Foreign portfolio investors stepped up selling: Stock exchange data shows that between March and May, FPIs sold stocks valued at Rs 75,000 crore, while DIIs supported the market by making investments of Rs 1,50,000 crore.
Foreign portfolio investors (FPIs) have been selling more stocks since January of this year, suggesting that they may have some idea about the Lok Sabha election results.
Since January of this year, foreign players have removed almost Rs 125,000 crore from the cash market (excluding IPO investments), as China has once again beckoned them as an alternative investment destination. Nonetheless, throughout the course of the five months, domestic institutional investors—led by mutual funds and insurance companies—purchased equities valued at Rs 300,000 crore, helping benchmark indices reach all-time highs.
Stock exchange data shows that between March and May, FPIs sold stocks valued at Rs 75,000 crore, while DIIs supported the market by making investments of Rs 150,000 crore. Contrary to common belief, the FPI action meant that the NDA would gain more than 350 seats in 2019, surpassing its previous record.
On a net basis, FPIs sold Indian shares for a record Rs 12,436.22 crore on Tuesday.
FPIs actually pulled out Rs 3.94 lakh crore from stocks during the course of the last five years, making them sellers in the stock market. But by investing Rs 7.83 lakh crore over the course of five years, domestic money saved the market and helped it reach new heights.
Market analysts noted that a number of investor types, including FPIs, had placed short positions in the market. Short covering of those positions by investors followed exit polls that indicated the ruling BJP would win, and on June 3, the Sensex increased by 3.39 percent.
Some investors took short positions because they expected the BJP might not form a government on its own and might need to form an alliance.

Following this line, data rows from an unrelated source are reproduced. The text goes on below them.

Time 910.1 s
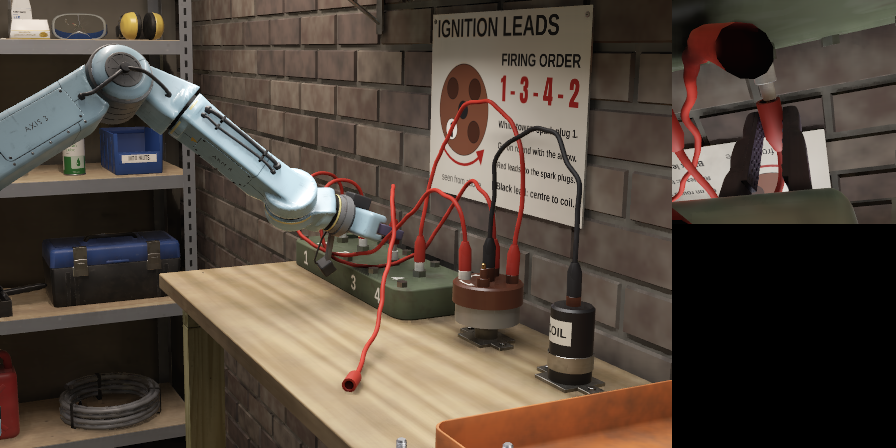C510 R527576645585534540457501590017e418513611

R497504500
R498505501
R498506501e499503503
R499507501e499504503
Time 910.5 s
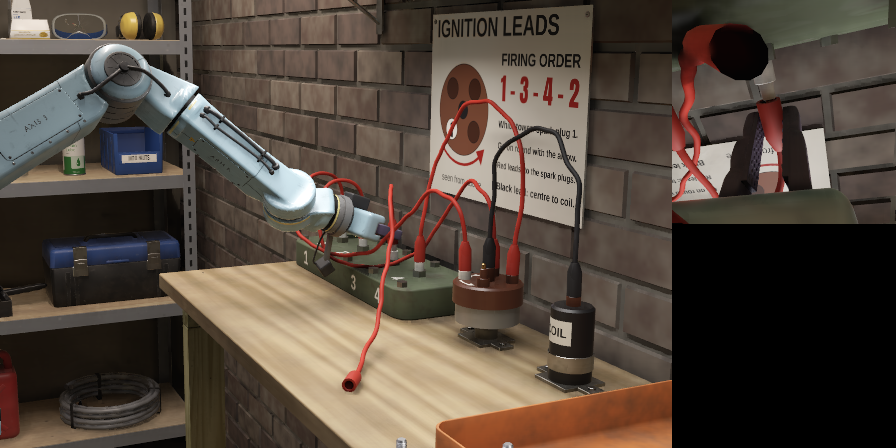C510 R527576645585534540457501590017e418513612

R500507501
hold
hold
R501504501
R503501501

While FPIs with long positions in the markets had taken some short positions to protect themselves in the event of an unfavourable poll result, they added.
Research Lead for IIFL Securities According to Jayesh Bhanushali, global portfolio managers have a bad opinion of India because of the growing allure of Chinese stocks and the potential unpredictability of the upcoming election. Nonetheless, the outcome of the weekend exit polls forced short sellers to cover their bets.

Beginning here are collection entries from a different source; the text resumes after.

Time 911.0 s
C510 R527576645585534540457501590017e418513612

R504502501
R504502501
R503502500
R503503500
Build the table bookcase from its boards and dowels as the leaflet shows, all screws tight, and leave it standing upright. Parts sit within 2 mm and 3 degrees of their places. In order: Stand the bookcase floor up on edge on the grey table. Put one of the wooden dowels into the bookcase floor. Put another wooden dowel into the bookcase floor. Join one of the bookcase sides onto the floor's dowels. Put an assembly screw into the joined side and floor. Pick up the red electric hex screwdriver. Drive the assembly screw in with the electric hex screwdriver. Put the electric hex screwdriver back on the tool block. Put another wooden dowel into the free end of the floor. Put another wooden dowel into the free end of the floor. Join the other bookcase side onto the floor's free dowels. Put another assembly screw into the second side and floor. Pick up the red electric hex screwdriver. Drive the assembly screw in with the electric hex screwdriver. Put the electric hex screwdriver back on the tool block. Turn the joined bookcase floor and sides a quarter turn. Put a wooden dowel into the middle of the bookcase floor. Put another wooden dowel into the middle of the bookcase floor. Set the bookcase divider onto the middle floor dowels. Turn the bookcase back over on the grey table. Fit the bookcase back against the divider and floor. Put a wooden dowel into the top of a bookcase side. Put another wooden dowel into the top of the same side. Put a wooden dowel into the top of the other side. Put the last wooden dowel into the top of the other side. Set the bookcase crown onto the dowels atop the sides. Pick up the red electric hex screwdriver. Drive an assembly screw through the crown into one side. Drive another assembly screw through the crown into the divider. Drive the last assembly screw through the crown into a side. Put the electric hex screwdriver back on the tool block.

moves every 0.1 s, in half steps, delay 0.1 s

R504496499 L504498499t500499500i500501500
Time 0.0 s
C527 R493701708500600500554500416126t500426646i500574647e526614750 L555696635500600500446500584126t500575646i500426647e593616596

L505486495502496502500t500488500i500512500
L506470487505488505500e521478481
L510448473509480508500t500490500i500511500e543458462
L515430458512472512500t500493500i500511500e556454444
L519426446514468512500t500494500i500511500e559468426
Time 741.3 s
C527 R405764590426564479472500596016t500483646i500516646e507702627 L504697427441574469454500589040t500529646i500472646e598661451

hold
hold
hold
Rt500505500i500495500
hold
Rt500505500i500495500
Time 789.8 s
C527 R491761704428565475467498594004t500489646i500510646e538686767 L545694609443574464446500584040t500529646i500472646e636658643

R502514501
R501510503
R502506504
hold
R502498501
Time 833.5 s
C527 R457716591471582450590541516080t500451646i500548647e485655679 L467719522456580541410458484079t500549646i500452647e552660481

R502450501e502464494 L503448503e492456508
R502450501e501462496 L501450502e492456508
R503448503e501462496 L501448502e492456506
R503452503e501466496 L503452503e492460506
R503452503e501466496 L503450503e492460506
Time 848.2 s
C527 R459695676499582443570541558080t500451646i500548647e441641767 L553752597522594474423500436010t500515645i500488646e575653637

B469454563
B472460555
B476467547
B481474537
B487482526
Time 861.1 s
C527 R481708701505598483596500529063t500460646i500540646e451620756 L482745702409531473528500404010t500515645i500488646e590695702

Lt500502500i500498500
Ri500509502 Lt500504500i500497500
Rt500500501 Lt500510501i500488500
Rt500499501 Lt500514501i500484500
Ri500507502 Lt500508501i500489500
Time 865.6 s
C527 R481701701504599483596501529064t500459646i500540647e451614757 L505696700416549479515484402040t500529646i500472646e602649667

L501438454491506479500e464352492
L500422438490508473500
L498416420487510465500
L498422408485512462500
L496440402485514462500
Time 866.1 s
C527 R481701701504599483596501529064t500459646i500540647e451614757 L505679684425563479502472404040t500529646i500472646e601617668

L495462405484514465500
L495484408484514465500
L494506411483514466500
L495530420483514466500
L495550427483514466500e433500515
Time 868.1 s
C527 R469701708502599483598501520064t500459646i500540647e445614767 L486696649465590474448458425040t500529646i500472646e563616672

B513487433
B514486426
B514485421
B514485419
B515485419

Since 2009, there has been a tendency in the five months leading up to election results when the FII was net positive in the cash category. Nevertheless, since January 2024, FIIs have sold equities in the cash market for about Rs 1.26 lakh crore. Due to consistent economic development, a stable administration, and a favourable macroeconomic climate with anticipated rate decreases by central banks, we think the FIIs are likely to make a comeback in India in the second half of 2024,” he stated.

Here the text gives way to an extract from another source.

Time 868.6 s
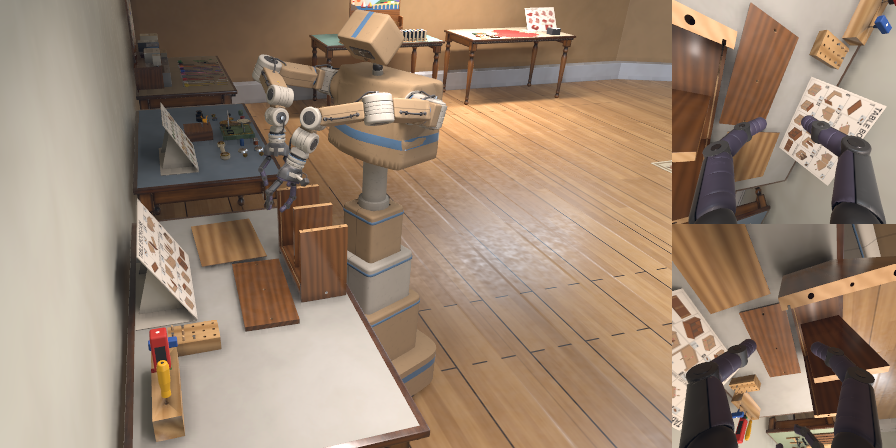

The outperformance of Chinese stocks has been the primary cause of FPI sales. According to V. K. Vijayakumar, Chief Investment Strategist at Geojit Financial Services, the Hang Seng index surged 8% in the first half of May, which led to selling in Indian equities and buying in Chinese ones.
The increase in US bond yields was another factor. Investors in foreign exchange bought and sold bonds in emerging markets, such as India, whenever the yield on US 10-year bonds increased above 4.5%.
The sale of equity in India was also spurred by these two considerations. The election outcome will have a major impact on FPI activity in June. The market is probably going to react favourably if the election results guarantee political stability. But over time, US interest rates will have a greater impact on FPI flows.